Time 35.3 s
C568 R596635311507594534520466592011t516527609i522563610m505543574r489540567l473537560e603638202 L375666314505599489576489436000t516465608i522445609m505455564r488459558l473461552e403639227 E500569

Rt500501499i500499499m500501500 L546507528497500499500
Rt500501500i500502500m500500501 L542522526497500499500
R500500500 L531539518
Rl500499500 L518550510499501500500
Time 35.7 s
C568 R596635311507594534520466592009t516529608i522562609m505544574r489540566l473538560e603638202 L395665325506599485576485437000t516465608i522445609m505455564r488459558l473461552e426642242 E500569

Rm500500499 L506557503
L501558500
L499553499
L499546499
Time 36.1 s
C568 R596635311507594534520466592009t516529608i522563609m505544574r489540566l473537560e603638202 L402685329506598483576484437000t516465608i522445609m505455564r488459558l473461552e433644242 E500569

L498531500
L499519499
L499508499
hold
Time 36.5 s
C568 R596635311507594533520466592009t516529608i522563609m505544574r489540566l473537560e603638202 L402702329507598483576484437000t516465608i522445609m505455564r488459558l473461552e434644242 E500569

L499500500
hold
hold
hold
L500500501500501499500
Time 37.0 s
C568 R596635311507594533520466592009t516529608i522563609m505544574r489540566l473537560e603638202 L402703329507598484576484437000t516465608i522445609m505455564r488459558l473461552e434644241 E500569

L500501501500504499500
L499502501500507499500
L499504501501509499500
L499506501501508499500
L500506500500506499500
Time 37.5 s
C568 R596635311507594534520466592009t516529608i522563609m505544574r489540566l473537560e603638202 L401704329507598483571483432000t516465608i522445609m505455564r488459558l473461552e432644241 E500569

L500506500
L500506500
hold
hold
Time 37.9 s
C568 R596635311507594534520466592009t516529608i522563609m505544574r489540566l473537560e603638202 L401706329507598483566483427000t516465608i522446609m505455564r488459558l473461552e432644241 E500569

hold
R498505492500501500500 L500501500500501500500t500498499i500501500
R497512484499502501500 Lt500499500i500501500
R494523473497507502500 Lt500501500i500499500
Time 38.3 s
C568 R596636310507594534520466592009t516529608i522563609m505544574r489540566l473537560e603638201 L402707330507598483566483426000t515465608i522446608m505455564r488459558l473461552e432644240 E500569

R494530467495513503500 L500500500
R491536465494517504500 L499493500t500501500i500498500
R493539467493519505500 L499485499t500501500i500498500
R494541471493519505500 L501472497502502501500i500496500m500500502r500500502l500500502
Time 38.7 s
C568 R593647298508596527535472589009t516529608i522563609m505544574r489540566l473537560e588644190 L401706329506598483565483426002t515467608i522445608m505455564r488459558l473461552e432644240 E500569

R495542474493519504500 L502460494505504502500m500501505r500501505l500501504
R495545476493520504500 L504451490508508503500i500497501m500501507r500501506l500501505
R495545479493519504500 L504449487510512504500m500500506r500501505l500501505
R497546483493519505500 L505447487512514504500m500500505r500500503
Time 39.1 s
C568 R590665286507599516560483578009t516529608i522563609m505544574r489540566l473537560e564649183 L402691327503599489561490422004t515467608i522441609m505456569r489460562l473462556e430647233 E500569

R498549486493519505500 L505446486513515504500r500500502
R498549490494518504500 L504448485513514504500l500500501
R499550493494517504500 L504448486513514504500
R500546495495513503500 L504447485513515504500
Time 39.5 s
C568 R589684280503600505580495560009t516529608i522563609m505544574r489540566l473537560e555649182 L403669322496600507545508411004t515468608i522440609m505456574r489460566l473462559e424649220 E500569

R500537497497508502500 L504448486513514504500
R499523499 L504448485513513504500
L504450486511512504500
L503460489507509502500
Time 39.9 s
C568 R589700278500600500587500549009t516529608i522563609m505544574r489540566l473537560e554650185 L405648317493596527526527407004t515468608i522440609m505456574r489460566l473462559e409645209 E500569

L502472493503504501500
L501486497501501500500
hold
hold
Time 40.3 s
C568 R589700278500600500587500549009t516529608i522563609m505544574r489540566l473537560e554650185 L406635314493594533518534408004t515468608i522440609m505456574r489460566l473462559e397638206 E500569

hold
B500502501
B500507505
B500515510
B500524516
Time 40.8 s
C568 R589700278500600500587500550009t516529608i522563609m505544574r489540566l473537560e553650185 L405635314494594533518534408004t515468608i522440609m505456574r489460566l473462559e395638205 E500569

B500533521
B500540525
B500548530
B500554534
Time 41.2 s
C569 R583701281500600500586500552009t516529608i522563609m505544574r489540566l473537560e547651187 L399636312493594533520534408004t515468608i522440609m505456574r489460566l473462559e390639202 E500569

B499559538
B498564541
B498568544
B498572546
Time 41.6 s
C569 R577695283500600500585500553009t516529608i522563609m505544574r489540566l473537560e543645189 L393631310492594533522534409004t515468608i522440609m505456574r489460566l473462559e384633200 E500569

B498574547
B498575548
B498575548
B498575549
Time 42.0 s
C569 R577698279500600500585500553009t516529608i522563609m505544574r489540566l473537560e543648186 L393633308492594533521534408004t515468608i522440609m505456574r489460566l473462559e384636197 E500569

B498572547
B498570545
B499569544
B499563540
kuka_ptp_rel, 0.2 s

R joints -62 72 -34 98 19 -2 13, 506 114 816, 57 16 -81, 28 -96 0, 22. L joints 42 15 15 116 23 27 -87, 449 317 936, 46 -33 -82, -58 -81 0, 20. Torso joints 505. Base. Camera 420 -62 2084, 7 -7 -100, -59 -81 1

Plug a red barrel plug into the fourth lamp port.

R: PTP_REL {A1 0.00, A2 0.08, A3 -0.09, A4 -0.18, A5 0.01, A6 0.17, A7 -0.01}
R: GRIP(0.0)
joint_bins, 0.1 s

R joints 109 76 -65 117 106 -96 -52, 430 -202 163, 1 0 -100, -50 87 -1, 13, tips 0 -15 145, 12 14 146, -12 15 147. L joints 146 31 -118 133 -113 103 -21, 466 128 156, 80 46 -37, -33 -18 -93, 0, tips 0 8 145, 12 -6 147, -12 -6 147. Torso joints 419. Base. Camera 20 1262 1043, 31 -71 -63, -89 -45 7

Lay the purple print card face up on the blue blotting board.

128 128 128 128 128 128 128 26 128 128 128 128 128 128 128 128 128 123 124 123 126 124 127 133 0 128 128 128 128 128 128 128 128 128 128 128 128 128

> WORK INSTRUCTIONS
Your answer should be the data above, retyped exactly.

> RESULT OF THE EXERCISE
Time 35.3 s
C568 R596635311507594534520466592011t516527609i522563610m505543574r489540567l473537560e603638202 L375666314505599489576489436000t516465608i522445609m505455564r488459558l473461552e403639227 E500569

Rt500501499i500499499m500501500 L546507528497500499500
Rt500501500i500502500m500500501 L542522526497500499500
R500500500 L531539518
Rl500499500 L518550510499501500500
Time 35.7 s
C568 R596635311507594534520466592009t516529608i522562609m505544574r489540566l473538560e603638202 L395665325506599485576485437000t516465608i522445609m505455564r488459558l473461552e426642242 E500569

Rm500500499 L506557503
L501558500
L499553499
L499546499
Time 36.1 s
C568 R596635311507594534520466592009t516529608i522563609m505544574r489540566l473537560e603638202 L402685329506598483576484437000t516465608i522445609m505455564r488459558l473461552e433644242 E500569

L498531500
L499519499
L499508499
hold
Time 36.5 s
C568 R596635311507594533520466592009t516529608i522563609m505544574r489540566l473537560e603638202 L402702329507598483576484437000t516465608i522445609m505455564r488459558l473461552e434644242 E500569

L499500500
hold
hold
hold
L500500501500501499500
Time 37.0 s
C568 R596635311507594533520466592009t516529608i522563609m505544574r489540566l473537560e603638202 L402703329507598484576484437000t516465608i522445609m505455564r488459558l473461552e434644241 E500569

L500501501500504499500
L499502501500507499500
L499504501501509499500
L499506501501508499500
L500506500500506499500
Time 37.5 s
C568 R596635311507594534520466592009t516529608i522563609m505544574r489540566l473537560e603638202 L401704329507598483571483432000t516465608i522445609m505455564r488459558l473461552e432644241 E500569

L500506500
L500506500
hold
hold
Time 37.9 s
C568 R596635311507594534520466592009t516529608i522563609m505544574r489540566l473537560e603638202 L401706329507598483566483427000t516465608i522446609m505455564r488459558l473461552e432644241 E500569

hold
R498505492500501500500 L500501500500501500500t500498499i500501500
R497512484499502501500 Lt500499500i500501500
R494523473497507502500 Lt500501500i500499500
Time 38.3 s
C568 R596636310507594534520466592009t516529608i522563609m505544574r489540566l473537560e603638201 L402707330507598483566483426000t515465608i522446608m505455564r488459558l473461552e432644240 E500569

R494530467495513503500 L500500500
R491536465494517504500 L499493500t500501500i500498500
R493539467493519505500 L499485499t500501500i500498500
R494541471493519505500 L501472497502502501500i500496500m500500502r500500502l500500502
Time 38.7 s
C568 R593647298508596527535472589009t516529608i522563609m505544574r489540566l473537560e588644190 L401706329506598483565483426002t515467608i522445608m505455564r488459558l473461552e432644240 E500569

R495542474493519504500 L502460494505504502500m500501505r500501505l500501504
R495545476493520504500 L504451490508508503500i500497501m500501507r500501506l500501505
R495545479493519504500 L504449487510512504500m500500506r500501505l500501505
R497546483493519505500 L505447487512514504500m500500505r500500503
Time 39.1 s
C568 R590665286507599516560483578009t516529608i522563609m505544574r489540566l473537560e564649183 L402691327503599489561490422004t515467608i522441609m505456569r489460562l473462556e430647233 E500569

R498549486493519505500 L505446486513515504500r500500502
R498549490494518504500 L504448485513514504500l500500501
R499550493494517504500 L504448486513514504500
R500546495495513503500 L504447485513515504500
Time 39.5 s
C568 R589684280503600505580495560009t516529608i522563609m505544574r489540566l473537560e555649182 L403669322496600507545508411004t515468608i522440609m505456574r489460566l473462559e424649220 E500569

R500537497497508502500 L504448486513514504500
R499523499 L504448485513513504500
L504450486511512504500
L503460489507509502500
Time 39.9 s
C568 R589700278500600500587500549009t516529608i522563609m505544574r489540566l473537560e554650185 L405648317493596527526527407004t515468608i522440609m505456574r489460566l473462559e409645209 E500569

L502472493503504501500
L501486497501501500500
hold
hold
Time 40.3 s
C568 R589700278500600500587500549009t516529608i522563609m505544574r489540566l473537560e554650185 L406635314493594533518534408004t515468608i522440609m505456574r489460566l473462559e397638206 E500569

hold
B500502501
B500507505
B500515510
B500524516
Time 40.8 s
C568 R589700278500600500587500550009t516529608i522563609m505544574r489540566l473537560e553650185 L405635314494594533518534408004t515468608i522440609m505456574r489460566l473462559e395638205 E500569

B500533521
B500540525
B500548530
B500554534
Time 41.2 s
C569 R583701281500600500586500552009t516529608i522563609m505544574r489540566l473537560e547651187 L399636312493594533520534408004t515468608i522440609m505456574r489460566l473462559e390639202 E500569

B499559538
B498564541
B498568544
B498572546
Time 41.6 s
C569 R577695283500600500585500553009t516529608i522563609m505544574r489540566l473537560e543645189 L393631310492594533522534409004t515468608i522440609m505456574r489460566l473462559e384633200 E500569

B498574547
B498575548
B498575548
B498575549
Time 42.0 s
C569 R577698279500600500585500553009t516529608i522563609m505544574r489540566l473537560e543648186 L393633308492594533521534408004t515468608i522440609m505456574r489460566l473462559e384636197 E500569

B498572547
B498570545
B499569544
B499563540
kuka_ptp_rel, 0.2 s

R joints -62 72 -34 98 19 -2 13, 506 114 816, 57 16 -81, 28 -96 0, 22. L joints 42 15 15 116 23 27 -87, 449 317 936, 46 -33 -82, -58 -81 0, 20. Torso joints 505. Base. Camera 420 -62 2084, 7 -7 -100, -59 -81 1

Plug a red barrel plug into the fourth lamp port.

R: PTP_REL {A1 0.00, A2 0.08, A3 -0.09, A4 -0.18, A5 0.01, A6 0.17, A7 -0.01}
R: GRIP(0.0)
joint_bins, 0.1 s

R joints 109 76 -65 117 106 -96 -52, 430 -202 163, 1 0 -100, -50 87 -1, 13, tips 0 -15 145, 12 14 146, -12 15 147. L joints 146 31 -118 133 -113 103 -21, 466 128 156, 80 46 -37, -33 -18 -93, 0, tips 0 8 145, 12 -6 147, -12 -6 147. Torso joints 419. Base. Camera 20 1262 1043, 31 -71 -63, -89 -45 7

Lay the purple print card face up on the blue blotting board.

128 128 128 128 128 128 128 26 128 128 128 128 128 128 128 128 128 123 124 123 126 124 127 133 0 128 128 128 128 128 128 128 128 128 128 128 128 128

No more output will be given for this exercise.